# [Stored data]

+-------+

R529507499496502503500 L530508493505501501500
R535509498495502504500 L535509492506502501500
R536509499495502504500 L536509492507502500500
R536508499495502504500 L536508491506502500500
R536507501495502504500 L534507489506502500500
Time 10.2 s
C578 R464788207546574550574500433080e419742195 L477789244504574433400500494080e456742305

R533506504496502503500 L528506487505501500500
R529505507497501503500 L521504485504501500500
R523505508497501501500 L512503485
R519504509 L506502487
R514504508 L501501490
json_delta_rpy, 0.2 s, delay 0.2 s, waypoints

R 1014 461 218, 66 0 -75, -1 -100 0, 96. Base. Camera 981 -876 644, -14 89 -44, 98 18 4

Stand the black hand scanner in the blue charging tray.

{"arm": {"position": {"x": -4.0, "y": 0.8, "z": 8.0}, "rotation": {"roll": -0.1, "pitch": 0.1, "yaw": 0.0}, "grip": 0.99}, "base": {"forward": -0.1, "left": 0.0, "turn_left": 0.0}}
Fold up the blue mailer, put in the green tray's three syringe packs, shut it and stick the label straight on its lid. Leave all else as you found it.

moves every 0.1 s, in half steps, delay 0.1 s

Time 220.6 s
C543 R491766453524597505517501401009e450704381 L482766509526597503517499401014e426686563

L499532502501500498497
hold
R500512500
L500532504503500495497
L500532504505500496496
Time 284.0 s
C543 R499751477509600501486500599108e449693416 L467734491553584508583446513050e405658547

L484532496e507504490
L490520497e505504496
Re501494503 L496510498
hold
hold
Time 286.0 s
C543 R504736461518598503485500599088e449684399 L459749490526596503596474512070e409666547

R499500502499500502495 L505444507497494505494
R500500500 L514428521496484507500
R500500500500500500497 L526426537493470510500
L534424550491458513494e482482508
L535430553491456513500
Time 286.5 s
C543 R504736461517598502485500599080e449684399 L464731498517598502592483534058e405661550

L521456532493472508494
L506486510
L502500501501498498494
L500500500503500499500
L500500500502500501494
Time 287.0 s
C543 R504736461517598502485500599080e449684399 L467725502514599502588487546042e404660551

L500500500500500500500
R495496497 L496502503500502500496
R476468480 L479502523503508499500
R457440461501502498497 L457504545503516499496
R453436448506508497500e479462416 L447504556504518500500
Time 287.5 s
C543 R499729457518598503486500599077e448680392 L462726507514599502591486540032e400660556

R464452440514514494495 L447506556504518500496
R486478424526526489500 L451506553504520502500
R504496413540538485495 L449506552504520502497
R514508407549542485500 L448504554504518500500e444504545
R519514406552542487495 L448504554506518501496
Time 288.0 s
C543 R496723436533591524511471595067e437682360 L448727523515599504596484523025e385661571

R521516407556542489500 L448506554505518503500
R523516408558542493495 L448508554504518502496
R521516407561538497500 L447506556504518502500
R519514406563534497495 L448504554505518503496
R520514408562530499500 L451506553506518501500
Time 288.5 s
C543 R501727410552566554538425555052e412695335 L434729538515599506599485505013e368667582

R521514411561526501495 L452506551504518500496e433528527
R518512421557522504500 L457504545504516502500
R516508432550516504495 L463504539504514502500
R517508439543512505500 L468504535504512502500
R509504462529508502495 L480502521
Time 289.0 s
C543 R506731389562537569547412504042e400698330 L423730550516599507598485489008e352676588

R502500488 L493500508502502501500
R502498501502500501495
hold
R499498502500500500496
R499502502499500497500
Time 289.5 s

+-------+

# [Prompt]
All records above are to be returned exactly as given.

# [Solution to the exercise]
R529507499496502503500 L530508493505501501500
R535509498495502504500 L535509492506502501500
R536509499495502504500 L536509492507502500500
R536508499495502504500 L536508491506502500500
R536507501495502504500 L534507489506502500500
Time 10.2 s
C578 R464788207546574550574500433080e419742195 L477789244504574433400500494080e456742305

R533506504496502503500 L528506487505501500500
R529505507497501503500 L521504485504501500500
R523505508497501501500 L512503485
R519504509 L506502487
R514504508 L501501490
json_delta_rpy, 0.2 s, delay 0.2 s, waypoints

R 1014 461 218, 66 0 -75, -1 -100 0, 96. Base. Camera 981 -876 644, -14 89 -44, 98 18 4

Stand the black hand scanner in the blue charging tray.

{"arm": {"position": {"x": -4.0, "y": 0.8, "z": 8.0}, "rotation": {"roll": -0.1, "pitch": 0.1, "yaw": 0.0}, "grip": 0.99}, "base": {"forward": -0.1, "left": 0.0, "turn_left": 0.0}}
Fold up the blue mailer, put in the green tray's three syringe packs, shut it and stick the label straight on its lid. Leave all else as you found it.

moves every 0.1 s, in half steps, delay 0.1 s

Time 220.6 s
C543 R491766453524597505517501401009e450704381 L482766509526597503517499401014e426686563

L499532502501500498497
hold
R500512500
L500532504503500495497
L500532504505500496496
Time 284.0 s
C543 R499751477509600501486500599108e449693416 L467734491553584508583446513050e405658547

L484532496e507504490
L490520497e505504496
Re501494503 L496510498
hold
hold
Time 286.0 s
C543 R504736461518598503485500599088e449684399 L459749490526596503596474512070e409666547

R499500502499500502495 L505444507497494505494
R500500500 L514428521496484507500
R500500500500500500497 L526426537493470510500
L534424550491458513494e482482508
L535430553491456513500
Time 286.5 s
C543 R504736461517598502485500599080e449684399 L464731498517598502592483534058e405661550

L521456532493472508494
L506486510
L502500501501498498494
L500500500503500499500
L500500500502500501494
Time 287.0 s
C543 R504736461517598502485500599080e449684399 L467725502514599502588487546042e404660551

L500500500500500500500
R495496497 L496502503500502500496
R476468480 L479502523503508499500
R457440461501502498497 L457504545503516499496
R453436448506508497500e479462416 L447504556504518500500
Time 287.5 s
C543 R499729457518598503486500599077e448680392 L462726507514599502591486540032e400660556

R464452440514514494495 L447506556504518500496
R486478424526526489500 L451506553504520502500
R504496413540538485495 L449506552504520502497
R514508407549542485500 L448504554504518500500e444504545
R519514406552542487495 L448504554506518501496
Time 288.0 s
C543 R496723436533591524511471595067e437682360 L448727523515599504596484523025e385661571

R521516407556542489500 L448506554505518503500
R523516408558542493495 L448508554504518502496
R521516407561538497500 L447506556504518502500
R519514406563534497495 L448504554505518503496
R520514408562530499500 L451506553506518501500
Time 288.5 s
C543 R501727410552566554538425555052e412695335 L434729538515599506599485505013e368667582

R521514411561526501495 L452506551504518500496e433528527
R518512421557522504500 L457504545504516502500
R516508432550516504495 L463504539504514502500
R517508439543512505500 L468504535504512502500
R509504462529508502495 L480502521
Time 289.0 s
C543 R506731389562537569547412504042e400698330 L423730550516599507598485489008e352676588

R502500488 L493500508502502501500
R502498501502500501495
hold
R499498502500500500496
R499502502499500497500
Time 289.5 s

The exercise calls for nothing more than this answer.